Victoria was born and raised in Edinburgh but turned traitor to her lovely homeland as soon as she damn well could, the filthy turncoat, firmly ensconcing herself in London’s beguiling bosom. Now a denizen of Shoreditch (with the oversized cable-knits and battered brogues to show for it), she is a freelance writer and sub-editor. She can usually be found making vague stabs at gracefulness in a ballet studio, stuffing her face with baklava, or anywhere there is free wine.

Nicolas Chinardet

Nicolas arrived from his native France (the bit where they make wine and mustard) in July 2000, as part of the ongoing colonising effort started in 1066. Although well aware that English is little more than badly pronounced French, he had taken the precaution of studying the language at university before getting himself kicked out of the country (mostly for being by far too un-French). The sad and corny truth is that Nicolas fell in love with London a few years before his migration after spending a week walking the streets of this hallowed city.

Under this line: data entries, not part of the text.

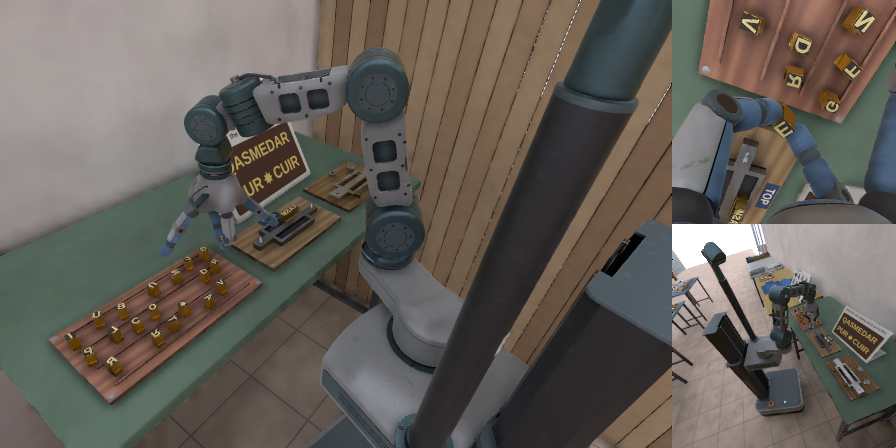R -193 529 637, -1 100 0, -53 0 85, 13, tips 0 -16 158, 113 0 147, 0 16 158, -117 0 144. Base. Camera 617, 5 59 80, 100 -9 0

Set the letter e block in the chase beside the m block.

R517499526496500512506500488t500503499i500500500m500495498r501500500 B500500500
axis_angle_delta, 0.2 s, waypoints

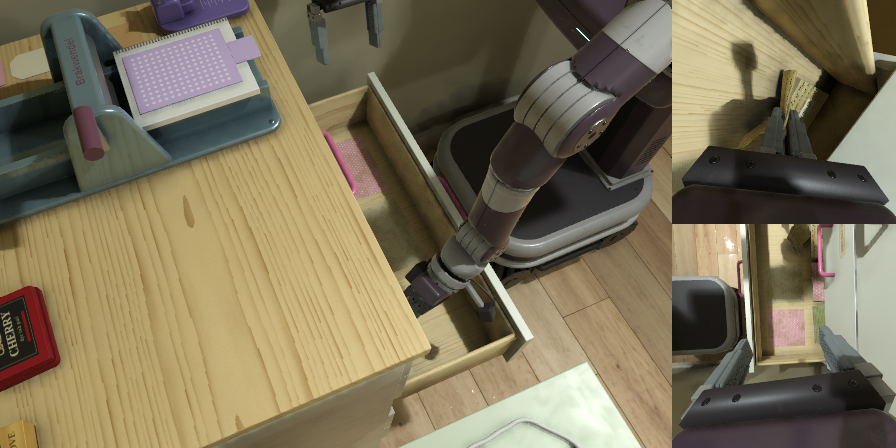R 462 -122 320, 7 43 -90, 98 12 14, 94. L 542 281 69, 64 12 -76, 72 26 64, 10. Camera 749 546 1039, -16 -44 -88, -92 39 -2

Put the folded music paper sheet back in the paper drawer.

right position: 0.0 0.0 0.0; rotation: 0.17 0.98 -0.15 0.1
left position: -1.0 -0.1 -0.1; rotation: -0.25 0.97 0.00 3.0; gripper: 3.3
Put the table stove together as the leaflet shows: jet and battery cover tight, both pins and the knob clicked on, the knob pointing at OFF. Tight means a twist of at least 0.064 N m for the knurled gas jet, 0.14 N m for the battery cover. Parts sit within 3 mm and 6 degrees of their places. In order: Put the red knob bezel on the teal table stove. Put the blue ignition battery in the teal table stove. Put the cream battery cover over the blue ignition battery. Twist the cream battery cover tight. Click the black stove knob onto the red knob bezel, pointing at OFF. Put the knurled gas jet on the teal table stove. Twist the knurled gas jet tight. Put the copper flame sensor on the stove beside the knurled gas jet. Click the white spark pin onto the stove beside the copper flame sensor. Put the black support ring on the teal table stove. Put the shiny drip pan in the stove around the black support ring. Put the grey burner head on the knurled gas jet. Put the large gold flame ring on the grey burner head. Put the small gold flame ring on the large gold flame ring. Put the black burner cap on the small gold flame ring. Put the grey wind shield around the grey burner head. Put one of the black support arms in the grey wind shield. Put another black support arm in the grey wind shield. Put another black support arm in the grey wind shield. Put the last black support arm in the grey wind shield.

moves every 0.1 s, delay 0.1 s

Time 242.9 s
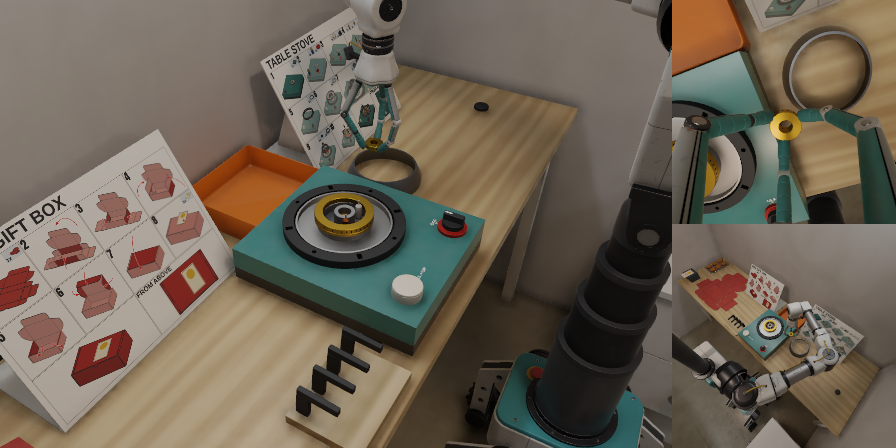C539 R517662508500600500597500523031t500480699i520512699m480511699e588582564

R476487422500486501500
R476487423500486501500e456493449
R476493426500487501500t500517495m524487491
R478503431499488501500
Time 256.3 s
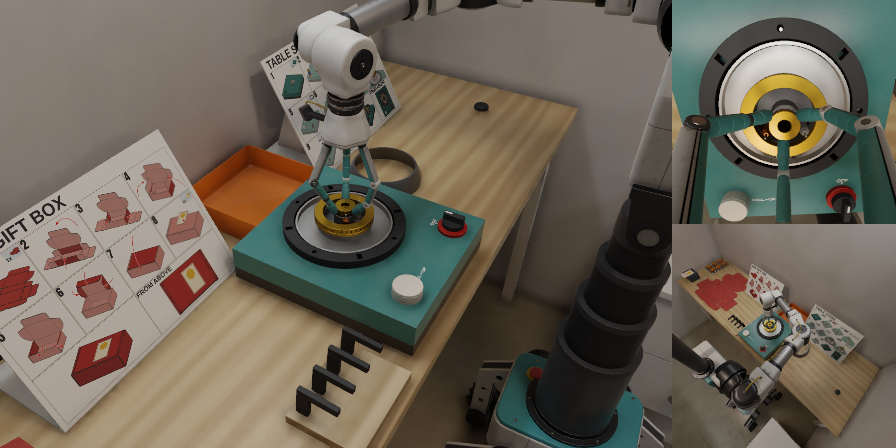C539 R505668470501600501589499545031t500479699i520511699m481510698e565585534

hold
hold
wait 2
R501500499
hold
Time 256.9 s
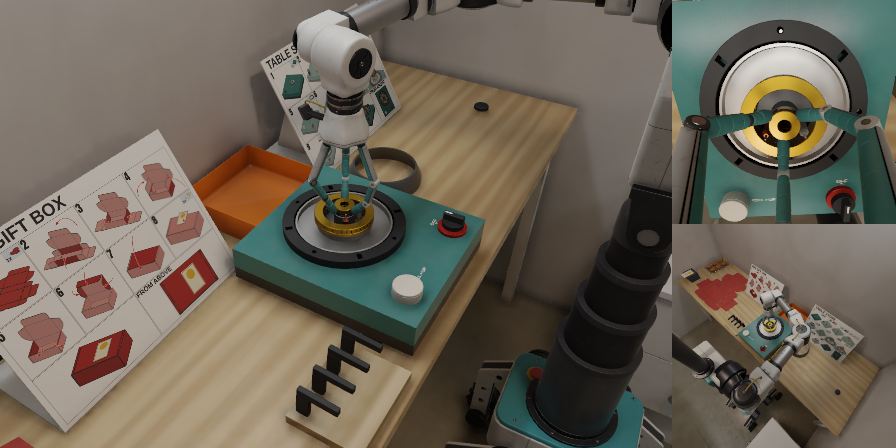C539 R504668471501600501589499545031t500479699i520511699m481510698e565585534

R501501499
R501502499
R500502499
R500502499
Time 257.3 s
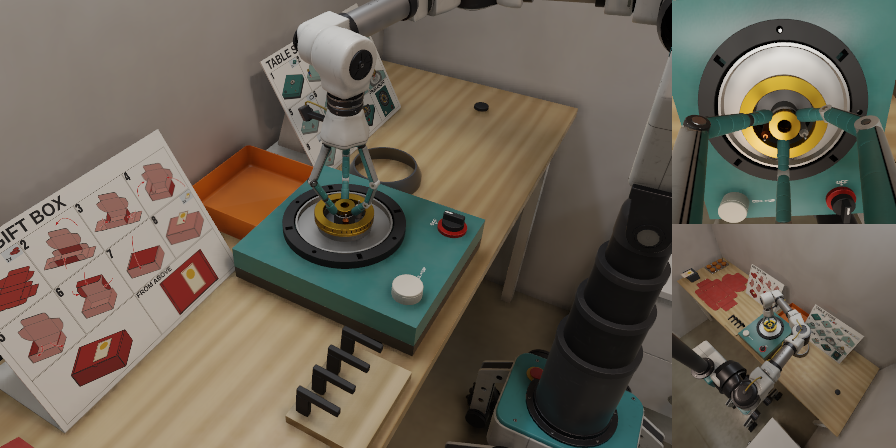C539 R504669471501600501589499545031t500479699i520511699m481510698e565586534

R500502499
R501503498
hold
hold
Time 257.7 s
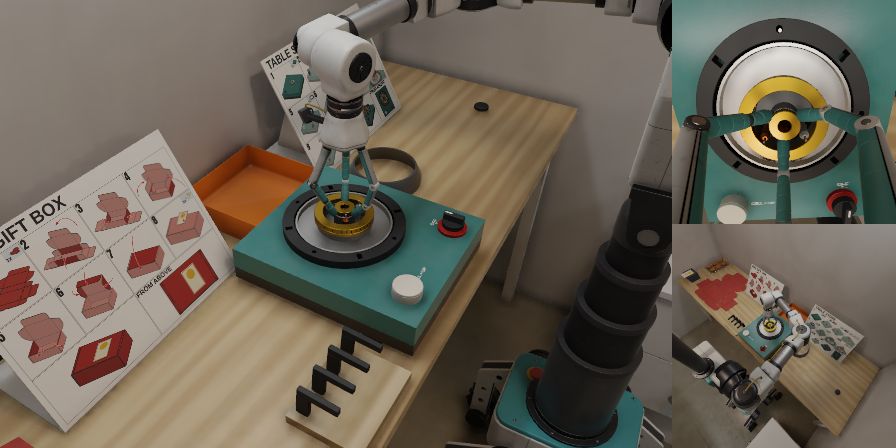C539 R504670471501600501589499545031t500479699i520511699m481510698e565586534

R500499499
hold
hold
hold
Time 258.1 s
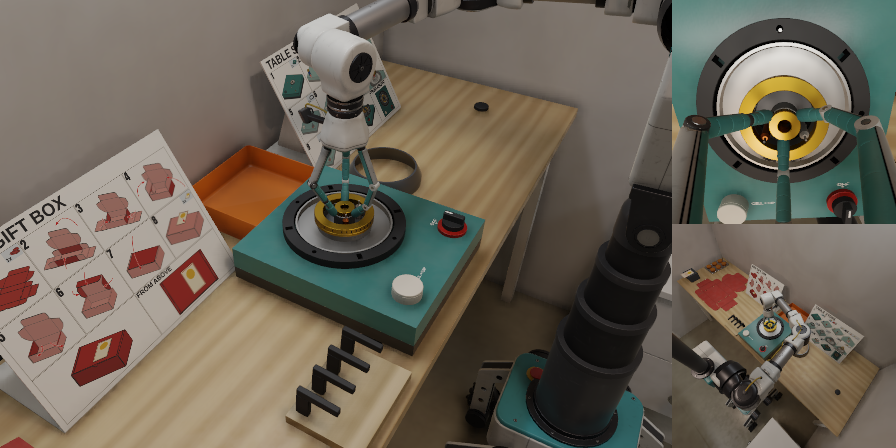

It was like coming home. And so it passed that sarf London became home. During the intervening years, Nicolas has been singing with the London Gay Men’s Chorus and has flexed his political muscle by getting involved with his local LGBT network and LGBT History Month.

Cat Wiener

Cat has lived south of the river all her life, except for a brief sojourn in Venezuela, and has long given up trying to ever get a taxi home. Drawing a veil over an unhappy decade at the chalkface of inner-city education, she now works as a freelance journalist and radio producer and is grateful for the distraction Londonist affords from the vagaries and sordid real-politik of world news. She loves London’s art galleries and secret spaces and anywhere along its rivers and canals, and the fact that living in London means there is not a single hour of any day of the year where you can’t find, somewhere a drink, a coffee and a packet of fags.